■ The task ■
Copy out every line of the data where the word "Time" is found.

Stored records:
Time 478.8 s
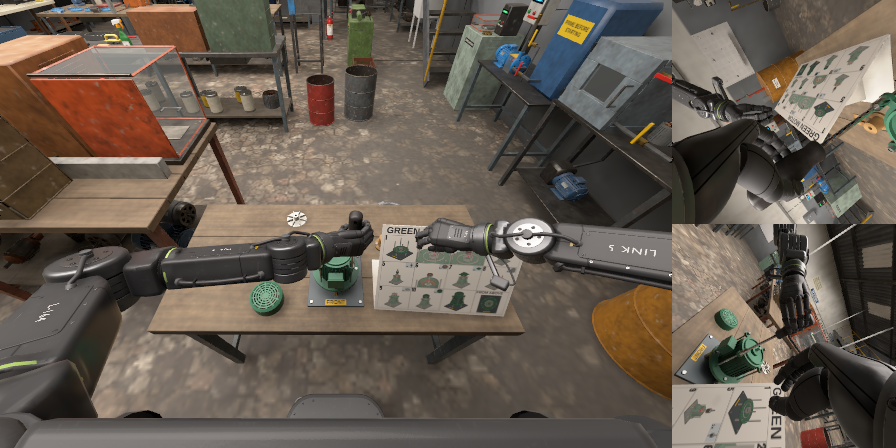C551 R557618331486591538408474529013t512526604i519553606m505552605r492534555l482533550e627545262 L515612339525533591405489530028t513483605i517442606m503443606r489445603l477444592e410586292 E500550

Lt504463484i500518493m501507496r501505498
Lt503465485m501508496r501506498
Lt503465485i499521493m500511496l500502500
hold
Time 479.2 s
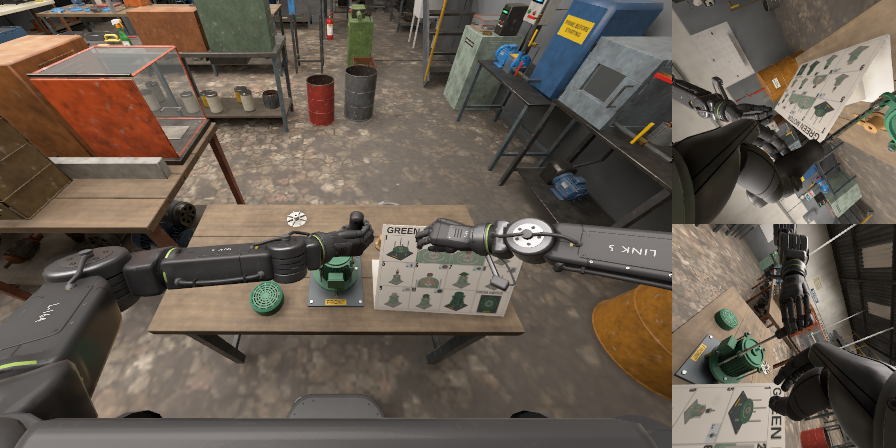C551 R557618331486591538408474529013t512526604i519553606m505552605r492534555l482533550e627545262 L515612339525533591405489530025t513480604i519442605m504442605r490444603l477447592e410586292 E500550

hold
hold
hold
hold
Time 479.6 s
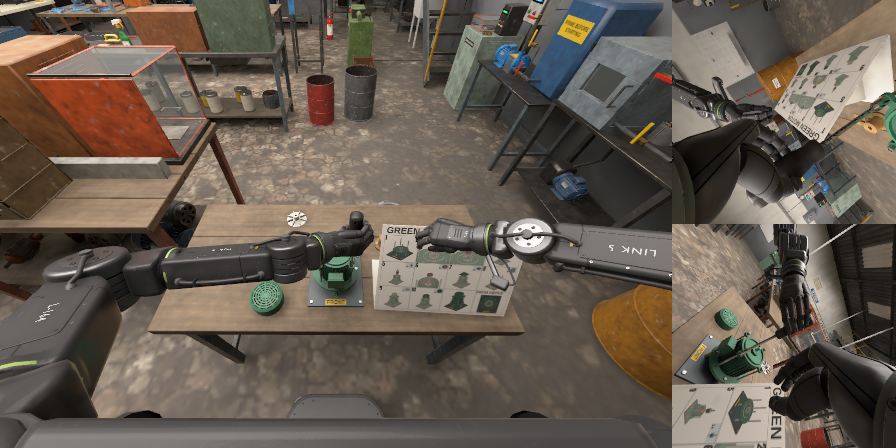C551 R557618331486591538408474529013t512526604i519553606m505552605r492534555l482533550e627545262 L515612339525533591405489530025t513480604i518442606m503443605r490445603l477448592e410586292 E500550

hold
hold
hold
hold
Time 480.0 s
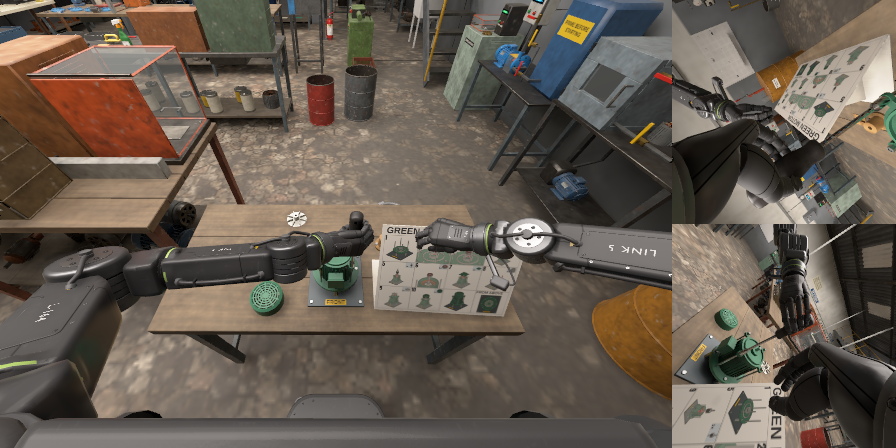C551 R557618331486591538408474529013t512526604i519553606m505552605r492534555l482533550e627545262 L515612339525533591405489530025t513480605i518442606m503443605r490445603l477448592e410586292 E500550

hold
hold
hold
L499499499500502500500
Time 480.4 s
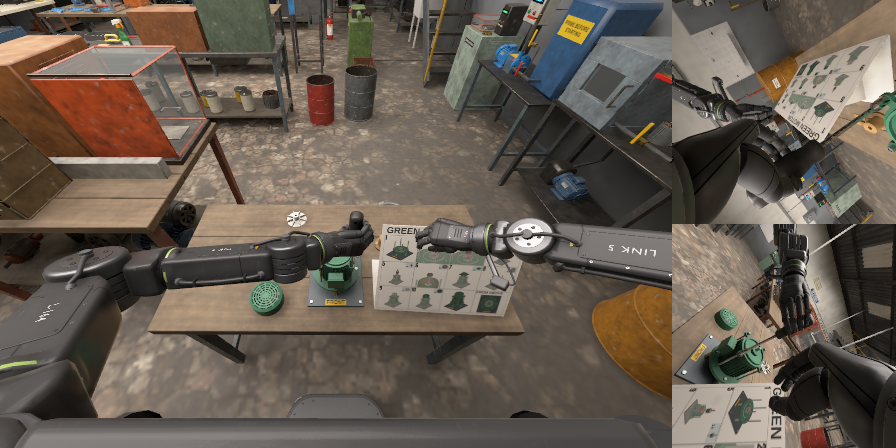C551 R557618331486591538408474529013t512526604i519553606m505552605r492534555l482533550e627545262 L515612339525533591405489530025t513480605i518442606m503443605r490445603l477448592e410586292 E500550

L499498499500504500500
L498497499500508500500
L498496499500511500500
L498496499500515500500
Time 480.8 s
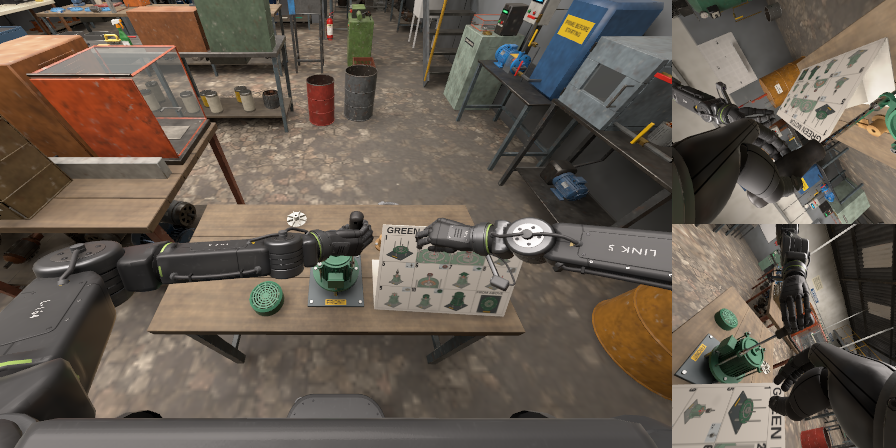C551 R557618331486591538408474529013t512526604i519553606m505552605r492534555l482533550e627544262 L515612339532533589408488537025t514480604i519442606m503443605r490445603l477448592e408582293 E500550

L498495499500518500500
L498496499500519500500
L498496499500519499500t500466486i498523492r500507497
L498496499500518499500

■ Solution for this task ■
Time 478.8 s
Time 479.2 s
Time 479.6 s
Time 480.0 s
Time 480.4 s
Time 480.8 s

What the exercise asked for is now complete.